The estimation of $\mathbf{q}$ and $\mathsf{\theta }$ is the obtained by using Equations (20) and (21). The original state estimate can then be derived by solving the following least-squares problem:

$$\underset{\mathbf{x}}{min}{\parallel \mathrm{diag}\left(\widehat{\mathsf{\theta }}\left(k\right)\right)\mathbf{x}-{[{\widehat{\mathbf{q}}}_1\left(k\right)\cdots {\widehat{\mathbf{q}}}_{N_p}\left(k\right)]}^T\parallel }^2.$$

(36)

Thus,

$$\widehat{\mathbf{x}}\left(k\right)={\displaystyle \frac{\mathrm{diag}\left(\widehat{\mathsf{\theta }}\left(k\right)\right)}{\widehat{\mathsf{\theta }}{\left(k\right)}^T\widehat{\mathsf{\theta }}\left(k\right)}}{[{\widehat{\mathbf{q}}}_1\left(k\right)\cdots {\widehat{\mathbf{q}}}_{N_p}\left(k\right)]}^T$$

(37)

3.4. Convergence Properties

The Adaptive Kalman Filters will converge if a set of key assumptions associated to the model structure and persistency of excitation for the input signals, i.e., $\mathbf{u}\left(k\right)$ and $v\left(k\right)$, are satisfied [11].

Assumption A1.

The pairs $[{\mathbf{A}}_p,\mathbf{Q}]$ and $[{\mathbf{A}}_p,{\mathbf{C}}_p(k,\lambda )]$ are uniformly completely controllable and observable, respectively.
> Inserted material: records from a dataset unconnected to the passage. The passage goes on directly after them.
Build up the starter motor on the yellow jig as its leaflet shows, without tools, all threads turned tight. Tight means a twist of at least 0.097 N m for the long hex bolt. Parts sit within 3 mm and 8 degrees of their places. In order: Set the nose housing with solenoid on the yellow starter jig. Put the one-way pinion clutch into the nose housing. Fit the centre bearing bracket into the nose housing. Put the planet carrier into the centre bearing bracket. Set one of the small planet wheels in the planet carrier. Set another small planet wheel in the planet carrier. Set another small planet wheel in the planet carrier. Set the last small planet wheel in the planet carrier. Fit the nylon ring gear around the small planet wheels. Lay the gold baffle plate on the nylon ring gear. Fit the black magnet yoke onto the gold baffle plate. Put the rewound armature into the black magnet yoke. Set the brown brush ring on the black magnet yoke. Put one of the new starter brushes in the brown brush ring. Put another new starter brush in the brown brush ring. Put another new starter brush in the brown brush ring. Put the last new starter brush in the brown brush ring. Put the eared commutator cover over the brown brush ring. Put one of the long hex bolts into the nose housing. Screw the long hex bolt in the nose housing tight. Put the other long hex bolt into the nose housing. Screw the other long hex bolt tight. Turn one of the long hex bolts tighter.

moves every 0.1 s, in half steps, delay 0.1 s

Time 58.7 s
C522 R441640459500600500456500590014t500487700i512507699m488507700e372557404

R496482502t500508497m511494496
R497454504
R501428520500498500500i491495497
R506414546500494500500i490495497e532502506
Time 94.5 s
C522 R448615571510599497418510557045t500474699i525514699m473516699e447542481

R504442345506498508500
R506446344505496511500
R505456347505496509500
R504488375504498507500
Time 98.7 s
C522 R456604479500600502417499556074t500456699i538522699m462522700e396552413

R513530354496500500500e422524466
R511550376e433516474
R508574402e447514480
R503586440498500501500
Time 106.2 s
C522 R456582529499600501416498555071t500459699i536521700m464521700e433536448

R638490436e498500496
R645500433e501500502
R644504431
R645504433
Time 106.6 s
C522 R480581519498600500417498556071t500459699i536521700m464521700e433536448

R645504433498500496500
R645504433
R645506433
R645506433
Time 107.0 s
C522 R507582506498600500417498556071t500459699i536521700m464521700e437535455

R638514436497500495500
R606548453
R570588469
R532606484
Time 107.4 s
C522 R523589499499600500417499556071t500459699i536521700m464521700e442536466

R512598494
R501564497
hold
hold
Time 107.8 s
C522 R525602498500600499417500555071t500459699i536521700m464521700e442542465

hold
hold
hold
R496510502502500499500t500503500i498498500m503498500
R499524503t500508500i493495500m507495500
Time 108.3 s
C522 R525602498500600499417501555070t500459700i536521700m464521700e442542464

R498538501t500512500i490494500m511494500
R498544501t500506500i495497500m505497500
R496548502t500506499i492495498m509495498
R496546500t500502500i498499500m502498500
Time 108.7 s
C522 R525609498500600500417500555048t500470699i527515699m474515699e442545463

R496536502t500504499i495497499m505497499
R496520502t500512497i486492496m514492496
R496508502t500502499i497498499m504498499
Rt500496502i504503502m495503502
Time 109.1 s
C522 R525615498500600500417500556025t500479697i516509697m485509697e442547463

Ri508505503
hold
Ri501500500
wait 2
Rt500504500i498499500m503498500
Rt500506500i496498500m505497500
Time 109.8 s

Given that ${\mathbf{A}}_p$ is Hurwitz, it is always possible to choose a positive definite matrix $\mathbf{Q}$ so that the pair $[{\mathbf{A}}_p,\mathbf{Q}]$ is uniformly completely controllable, i.e., there are exit constants $c_c\in \mathbb{R}$ and $N_c\in \mathbb{N}$ such that the controllability Grammian satisfies the following:

$${\mathbf{W}}_c(k+N_c,k)\ge c_c\mathbf{I}\forall k\ge 0$$

(38)

On other hand, if $v\left(k\right)$ satisfies the condition that there are exit constants $c_o\in \mathbb{R}$ and $N_o\in \mathbb{N}$ such that observability Grammian satisfies the following:

$${\mathbf{W}}_o(k+N_o,k)\ge c_o{{\mathbf{A}}_p^{N_0}}^T{\mathbf{A}}_p^{N_0}\forall k\ge 0$$

(39)

then the pair $[{\mathbf{A}}_p,{\mathbf{C}}_p(k,\lambda )]$ will be uniformly completely controllable. This condition is crucial for ensuring the parameter convergence, and it implies that the exogenous signal must exhibit a form of persistent excitation.

Remark 6.

Assumption 1 only considers the conditions to ensure the boundedness of $\mathbf{P}\left(k\right|k)$, $\mathsf{\Sigma }(k,\lambda )$, and $\mathbf{K}(k,\lambda )$.

Remark 7.

The interpretation of ${\mathbf{C}}_p(k,\lambda )$ in Assumption 1 is as a matrix of stacked vectors, each representing the values corresponding to a wavelength belonging to the set Λ.

Remark 8.

Notice that for the full state model, in Equation (17), in the case of the AKF, the first elements of ${\mathbf{C}}_p(k,\lambda )$ corresponding to the state vector, $\mathbf{x}$, are zeros, and the matrix ${\mathbf{A}}_p$ has a block-diagonal structure. This structure renders the state variable $\mathbf{x}$ unobservable, as the observability Gramian will have a block of zeros on the diagonal. In contrast, the equations for the rAKF, Equation (32), lead to an observability Gramian with non-zero blocks on its diagonal.

Assumption A2.

The input signal $\mathbf{u}\left(k\right)$ is persistently exciting in the sense that there exists an integer $h>1$ and a constant $\alpha \in R$ such that $\forall k\ge 0$

$$\sum _{l=0}^{h-1}{\mathsf{\Omega }}^T(k+l,\lambda )\mathsf{\Sigma }{(k+l,\lambda )}^{-1}\mathsf{\Omega }(k+l,\lambda )\ge \alpha {\mathbf{I}}_p$$

(40)

where $\mathsf{\Sigma }(k,\lambda )$ and $\mathsf{\Omega }(k,\lambda )$ are defined by Equations (25) and (28), respectively.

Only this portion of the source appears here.